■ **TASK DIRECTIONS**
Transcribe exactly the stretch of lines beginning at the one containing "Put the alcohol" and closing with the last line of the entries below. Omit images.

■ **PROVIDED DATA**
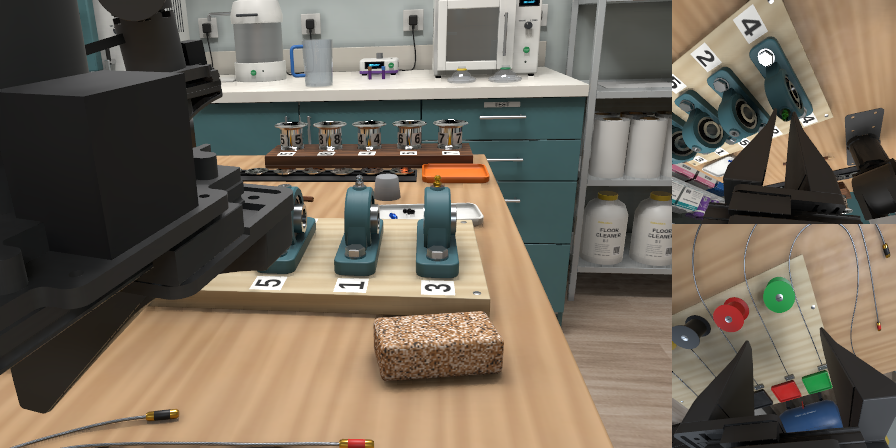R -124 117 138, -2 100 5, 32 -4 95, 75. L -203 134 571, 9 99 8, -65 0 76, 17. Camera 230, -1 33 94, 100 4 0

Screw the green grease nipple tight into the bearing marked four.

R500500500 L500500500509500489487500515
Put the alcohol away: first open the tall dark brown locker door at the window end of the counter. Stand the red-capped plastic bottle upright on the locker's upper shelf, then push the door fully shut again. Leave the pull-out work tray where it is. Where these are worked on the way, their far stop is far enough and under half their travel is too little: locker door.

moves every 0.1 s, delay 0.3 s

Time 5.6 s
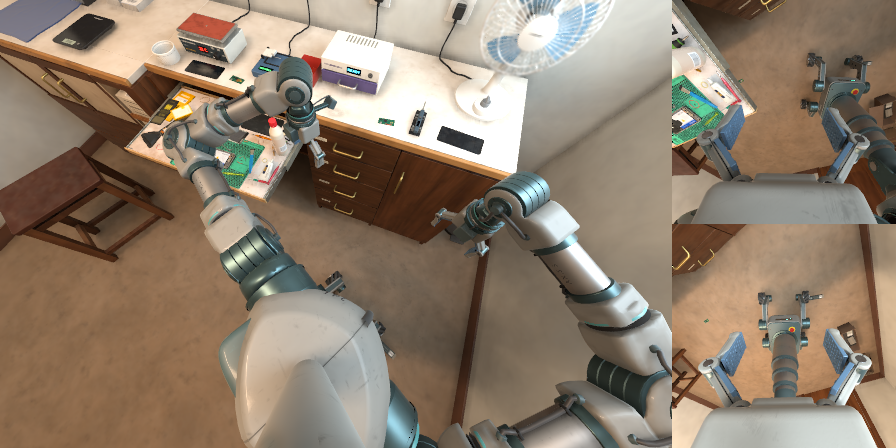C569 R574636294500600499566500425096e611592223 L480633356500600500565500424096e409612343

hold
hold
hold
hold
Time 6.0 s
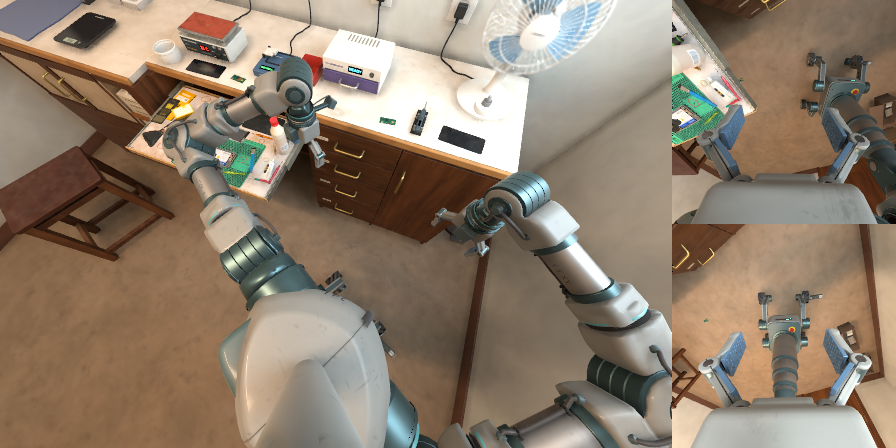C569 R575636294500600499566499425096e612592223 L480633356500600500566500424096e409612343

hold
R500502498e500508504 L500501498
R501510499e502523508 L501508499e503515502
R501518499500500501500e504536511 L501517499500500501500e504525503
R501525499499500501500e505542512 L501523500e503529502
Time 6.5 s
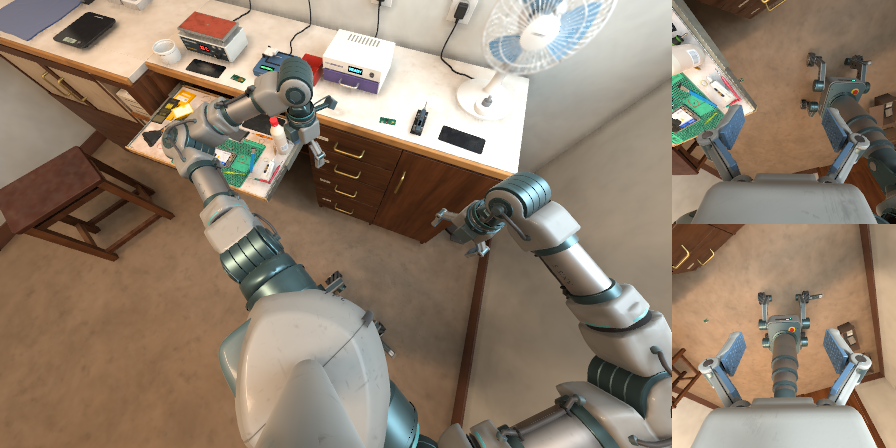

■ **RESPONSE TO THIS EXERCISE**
Put the alcohol away: first open the tall dark brown locker door at the window end of the counter. Stand the red-capped plastic bottle upright on the locker's upper shelf, then push the door fully shut again. Leave the pull-out work tray where it is. Where these are worked on the way, their far stop is far enough and under half their travel is too little: locker door.

moves every 0.1 s, delay 0.3 s

Time 5.6 s
C569 R574636294500600499566500425096e611592223 L480633356500600500565500424096e409612343

hold
hold
hold
hold
Time 6.0 s
C569 R575636294500600499566499425096e612592223 L480633356500600500566500424096e409612343

hold
R500502498e500508504 L500501498
R501510499e502523508 L501508499e503515502
R501518499500500501500e504536511 L501517499500500501500e504525503
R501525499499500501500e505542512 L501523500e503529502
Time 6.5 s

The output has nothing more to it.